If though, we are to be found as a people who testify of the hope within us, that is, the hope that is founded upon the love of God, we must suffer first. The question I ask is if we will endure it. The church has long lived in relative ease and prosperity in the West. We have enjoyed our time at the “cool kids” table—yet even though holding to biblically faithful views in this age is becoming swiftly less popular than in days past, we are not yet persecuted for these ideals. Many have also enjoyed the affluence of a prosperous culture, one where anyone with spare change is able to boast of being in the top 2% of the world’s wealth of all time. Likewise, we are free to practice our faith in the public square, without the prospect of the government imprisoning us for the free exercise of it. We have all of this available to us and more, which in my mind makes it all the harder for the Christian to embrace suffering as the means of the maturation of the soul. We are told to not be surprised when fiery trials come upon us—yet we still see it as a strange thing that is happening to us (1 Pt. 4:12). We neglect to remember that even Jesus learned obedience through suffering (Heb. 5:8). If the route of our Savior was made perfect through the school of suffering, how much greater must we, whose desires are not always in submission to the Father’s will, suffer so that our training in righteousness be made complete?

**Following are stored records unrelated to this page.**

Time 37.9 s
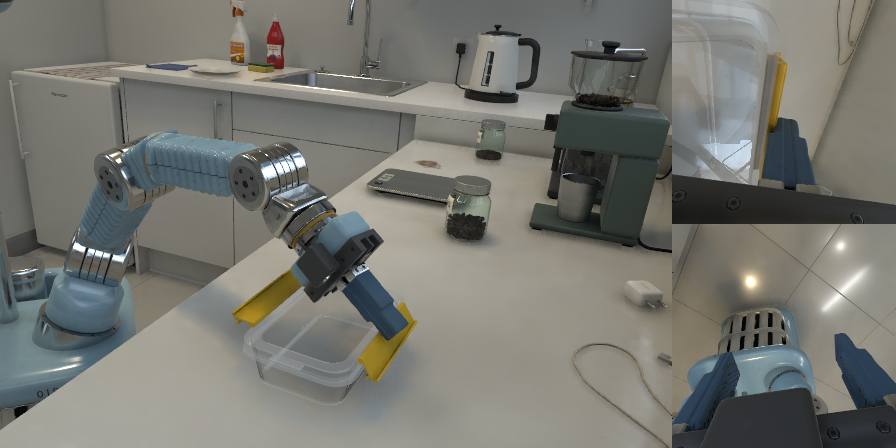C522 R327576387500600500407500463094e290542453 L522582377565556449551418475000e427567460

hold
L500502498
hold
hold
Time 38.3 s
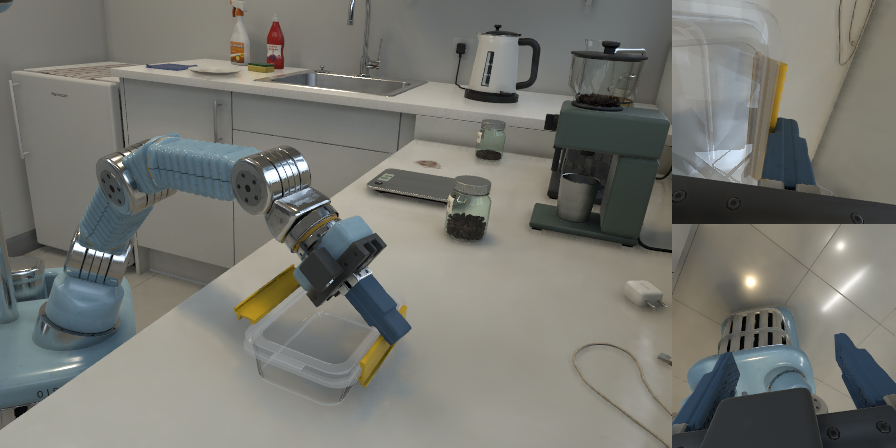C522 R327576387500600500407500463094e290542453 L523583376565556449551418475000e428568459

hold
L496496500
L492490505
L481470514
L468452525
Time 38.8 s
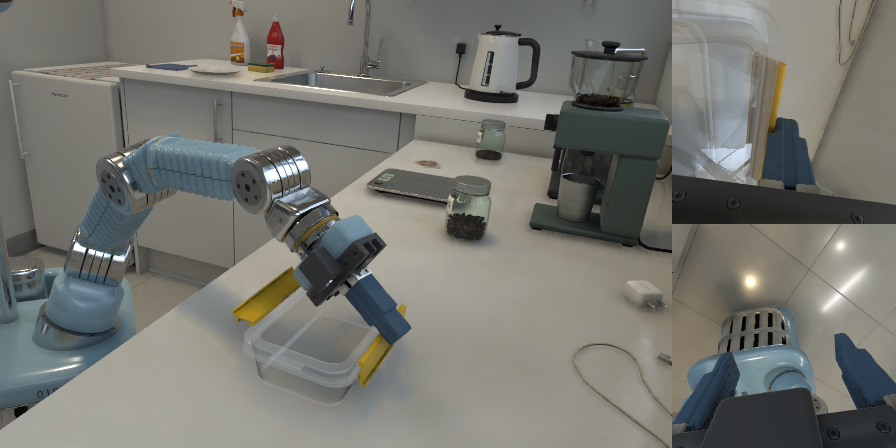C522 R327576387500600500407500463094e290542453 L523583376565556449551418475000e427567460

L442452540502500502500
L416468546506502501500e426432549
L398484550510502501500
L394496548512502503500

Interestingly enough, if we do embrace the tribulations that must come, we know the next step in the sequence of the Golden Chain of Suffering is endurance, and from endurance, a tested genuineness of our faith, which then leads to a hope that does not disappoint. As Paul revealed, that hope is placed squarely in the love of God displayed through Christ. The next logical question to ask then, is if our default reaction to suffering is to avoid it, what does that mean for the thing we have placed our hope in?